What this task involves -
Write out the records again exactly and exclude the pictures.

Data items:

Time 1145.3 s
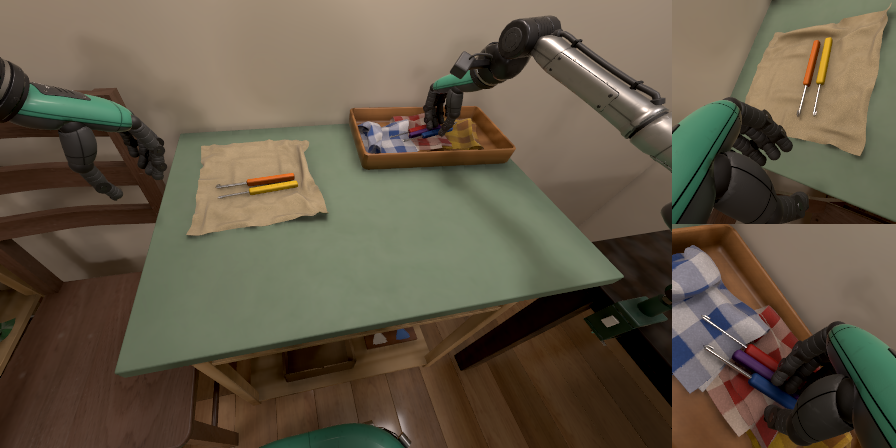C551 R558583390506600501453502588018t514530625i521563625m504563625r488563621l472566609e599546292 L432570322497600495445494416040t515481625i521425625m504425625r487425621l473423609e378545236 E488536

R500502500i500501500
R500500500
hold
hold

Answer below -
Time 1145.3 s
C551 R558583390506600501453502588018t514530625i521563625m504563625r488563621l472566609e599546292 L432570322497600495445494416040t515481625i521425625m504425625r487425621l473423609e378545236 E488536

R500502500i500501500
R500500500
hold
hold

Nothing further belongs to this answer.